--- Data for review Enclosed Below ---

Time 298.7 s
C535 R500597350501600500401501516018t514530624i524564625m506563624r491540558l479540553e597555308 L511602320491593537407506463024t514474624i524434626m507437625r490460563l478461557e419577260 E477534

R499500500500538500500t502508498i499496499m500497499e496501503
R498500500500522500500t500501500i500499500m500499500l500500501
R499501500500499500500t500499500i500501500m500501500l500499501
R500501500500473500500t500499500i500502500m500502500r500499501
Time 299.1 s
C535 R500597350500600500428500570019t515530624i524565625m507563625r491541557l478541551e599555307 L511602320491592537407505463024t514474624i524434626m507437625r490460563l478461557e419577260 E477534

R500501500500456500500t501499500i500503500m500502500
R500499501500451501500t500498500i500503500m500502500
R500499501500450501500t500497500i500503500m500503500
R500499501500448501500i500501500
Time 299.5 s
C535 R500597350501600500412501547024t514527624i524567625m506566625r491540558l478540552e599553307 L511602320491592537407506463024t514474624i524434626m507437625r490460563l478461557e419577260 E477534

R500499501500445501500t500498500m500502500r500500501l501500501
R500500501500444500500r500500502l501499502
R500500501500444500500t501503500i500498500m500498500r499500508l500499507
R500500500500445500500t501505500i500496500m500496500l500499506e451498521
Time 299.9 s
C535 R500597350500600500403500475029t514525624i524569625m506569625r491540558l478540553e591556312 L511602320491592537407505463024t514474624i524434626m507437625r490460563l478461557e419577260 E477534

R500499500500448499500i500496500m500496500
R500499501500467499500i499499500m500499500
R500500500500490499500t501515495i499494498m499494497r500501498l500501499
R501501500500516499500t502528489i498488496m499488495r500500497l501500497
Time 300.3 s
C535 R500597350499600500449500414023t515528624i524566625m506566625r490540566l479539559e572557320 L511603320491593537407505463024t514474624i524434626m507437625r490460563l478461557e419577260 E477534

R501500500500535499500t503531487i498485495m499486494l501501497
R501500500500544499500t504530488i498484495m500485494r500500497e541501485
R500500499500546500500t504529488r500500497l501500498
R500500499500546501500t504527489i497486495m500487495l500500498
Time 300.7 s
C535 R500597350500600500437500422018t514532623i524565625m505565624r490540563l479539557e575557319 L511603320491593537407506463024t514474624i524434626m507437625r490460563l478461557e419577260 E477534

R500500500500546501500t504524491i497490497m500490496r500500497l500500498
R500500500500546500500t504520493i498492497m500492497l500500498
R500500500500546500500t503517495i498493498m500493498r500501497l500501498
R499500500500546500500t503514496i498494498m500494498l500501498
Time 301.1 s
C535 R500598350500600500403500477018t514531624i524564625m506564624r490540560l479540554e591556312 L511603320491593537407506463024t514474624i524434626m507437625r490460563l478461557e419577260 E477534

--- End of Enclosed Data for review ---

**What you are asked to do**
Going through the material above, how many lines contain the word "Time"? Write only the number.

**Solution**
7